Kan then "voiced protest" to Russian President Dmitry Medvedev over his visit this month to the disputed Kuril islands, but the two sides conceded the need for economic cooperation to reach a breakthrough in the row.

Yet Kan's apparent progress in improving the relations had little effect at home where his approval ratings have tumbled on the view that an inexperienced government has mishandled the spats.

The Asahi Shimbun lamented a "lack of concrete results. Japan's damage-control diplomacy will continue treading on thin ice."

Many Asian nations have viewed with alarm China's newly assertive posture on territorial issues this year, and have embraced US efforts to re-engage with the region where it is seen as an important counterbalance.

But Japan is still trying to mend ties with Washington that have been damaged by wrangling over the fate of a controversial air base, a long-running dispute that helped topple Yukio Hatoyama, Kan's predecessor.

Analysts also say the apparent shift of America's attention to emerging economies allowed China and Russia to catch Japan off its guard and exploit its perceived weakness.

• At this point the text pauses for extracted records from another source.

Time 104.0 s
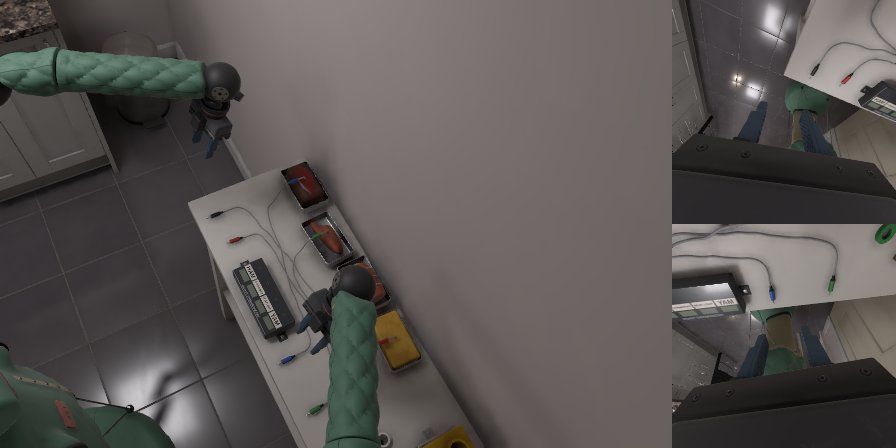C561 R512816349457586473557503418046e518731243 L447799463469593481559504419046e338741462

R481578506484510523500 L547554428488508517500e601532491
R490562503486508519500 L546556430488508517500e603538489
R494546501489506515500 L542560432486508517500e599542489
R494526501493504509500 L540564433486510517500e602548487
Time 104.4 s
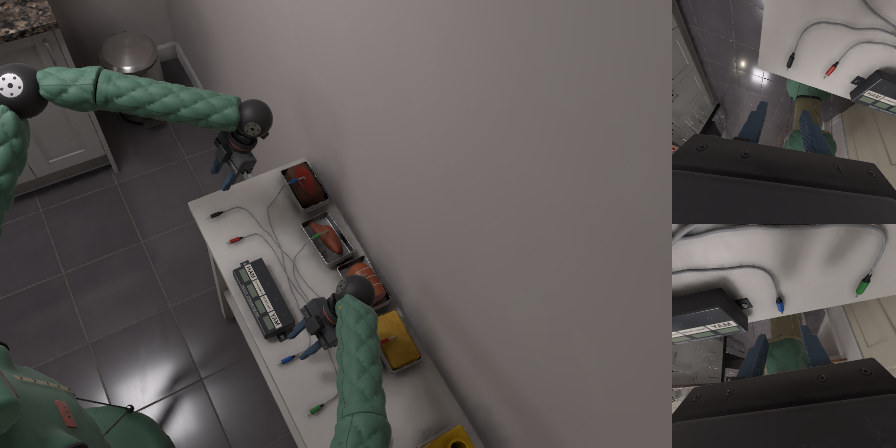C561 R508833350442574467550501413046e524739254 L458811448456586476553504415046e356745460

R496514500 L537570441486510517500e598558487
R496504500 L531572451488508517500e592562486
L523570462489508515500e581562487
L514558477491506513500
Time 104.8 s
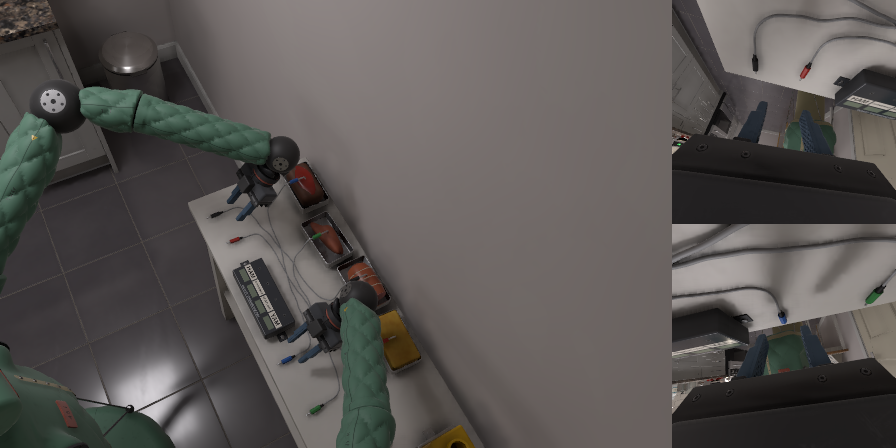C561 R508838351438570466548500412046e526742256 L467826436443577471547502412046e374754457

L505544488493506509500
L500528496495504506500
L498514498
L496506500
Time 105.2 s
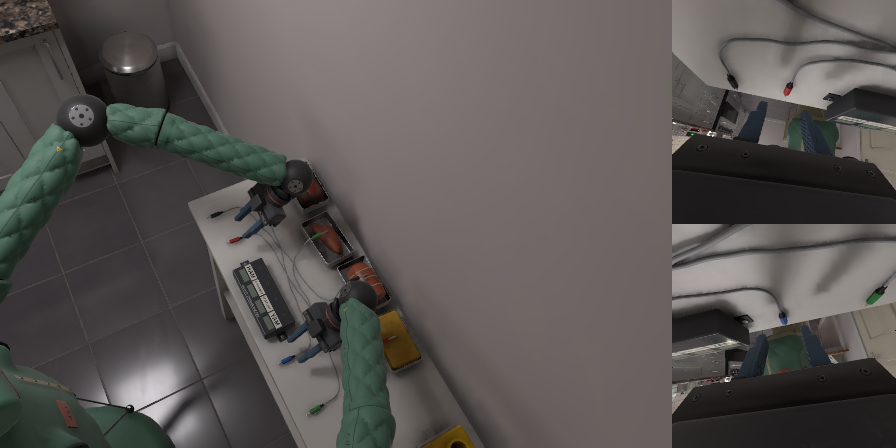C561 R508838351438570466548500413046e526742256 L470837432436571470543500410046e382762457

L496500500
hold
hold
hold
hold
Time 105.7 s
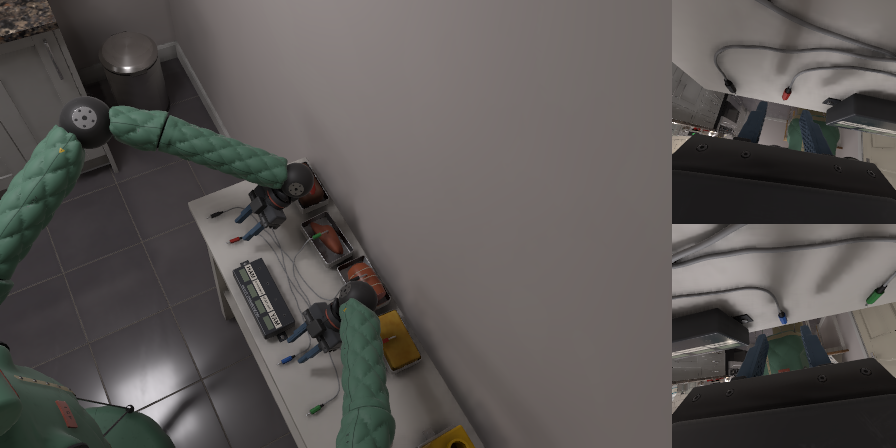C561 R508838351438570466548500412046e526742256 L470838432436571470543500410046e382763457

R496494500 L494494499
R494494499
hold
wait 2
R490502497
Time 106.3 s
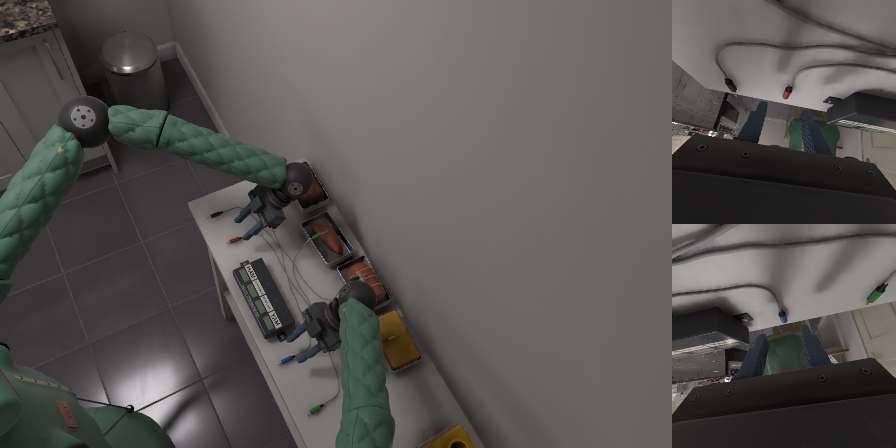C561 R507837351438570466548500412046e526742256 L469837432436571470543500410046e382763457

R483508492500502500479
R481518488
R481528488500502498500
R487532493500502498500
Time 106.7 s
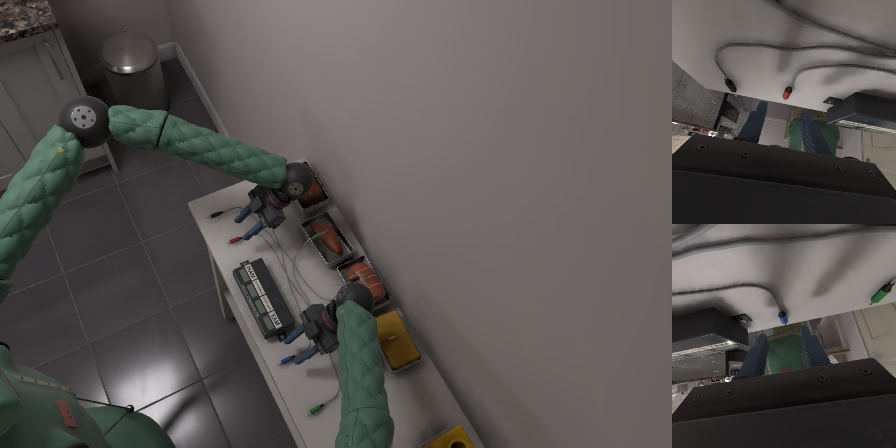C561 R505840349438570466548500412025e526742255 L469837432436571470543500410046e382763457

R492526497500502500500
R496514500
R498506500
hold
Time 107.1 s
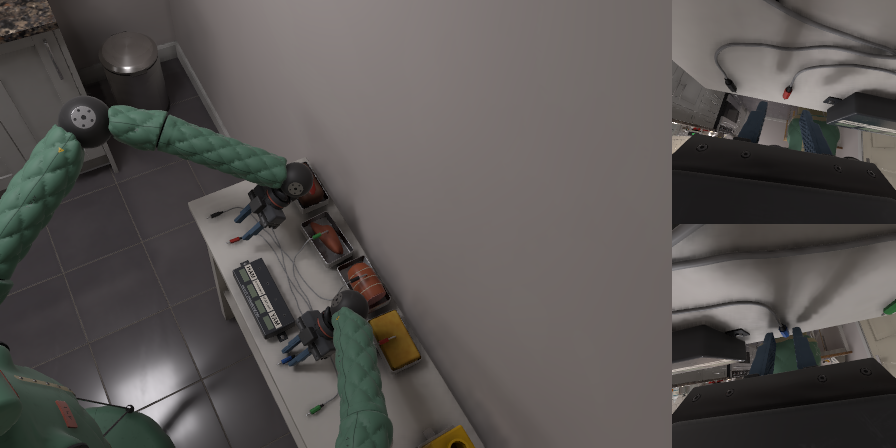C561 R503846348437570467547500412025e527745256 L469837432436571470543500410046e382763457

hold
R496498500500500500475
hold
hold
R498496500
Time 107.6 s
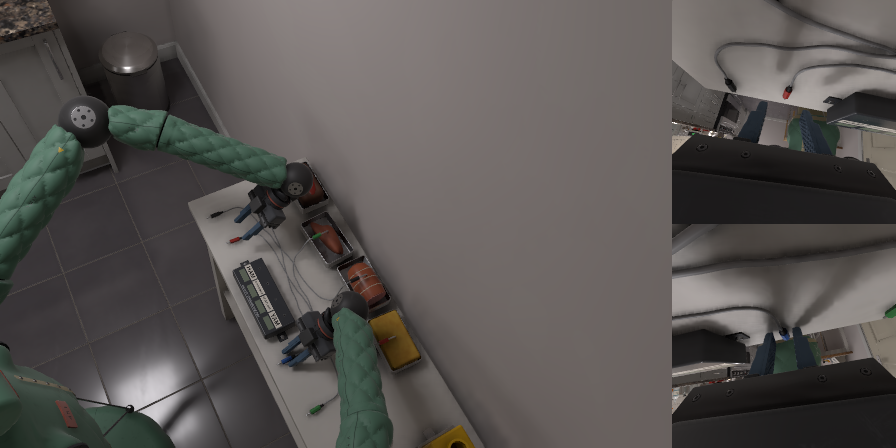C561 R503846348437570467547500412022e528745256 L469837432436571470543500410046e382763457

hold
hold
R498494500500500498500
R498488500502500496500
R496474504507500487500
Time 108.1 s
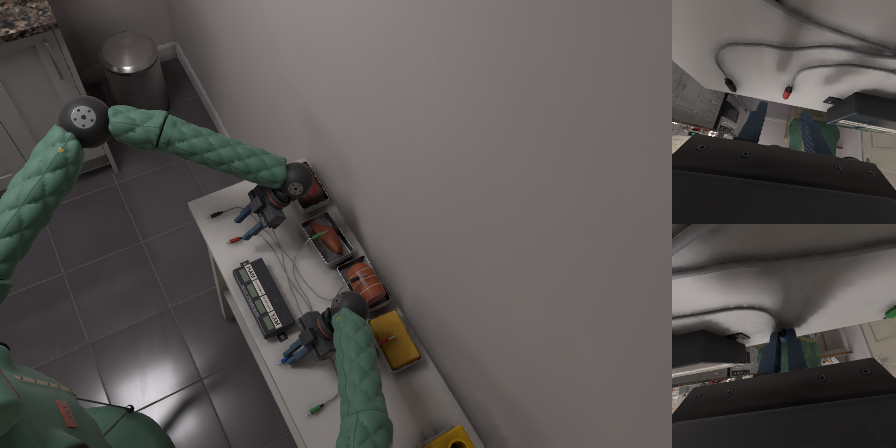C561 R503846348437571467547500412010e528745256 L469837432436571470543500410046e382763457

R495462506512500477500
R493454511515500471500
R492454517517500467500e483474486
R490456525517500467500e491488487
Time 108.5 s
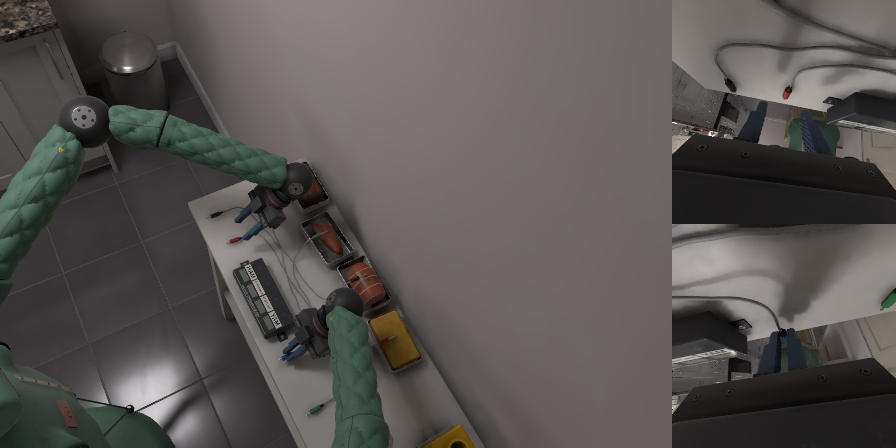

"The US is now turning toward China and India at a time when the US base and other Japanese issues have been in standstill," said Tetsuro Kato, professor of international politics at Waseda University in Tokyo.

Comments from both sides at APEC underlined efforts to repair the Japan-US relationship.

Mitoji Yabunaka, former top diplomat in the nation's foreign ministry, advised Kan to attach more weight to Tokyo's longtime alliance with Washington as a safeguard against giant rivals.

"When we confront China, the Japan-US alliance is important," Yabunaka told a television interview. If anything the tensions over the past year were an important lesson for Japan, he added.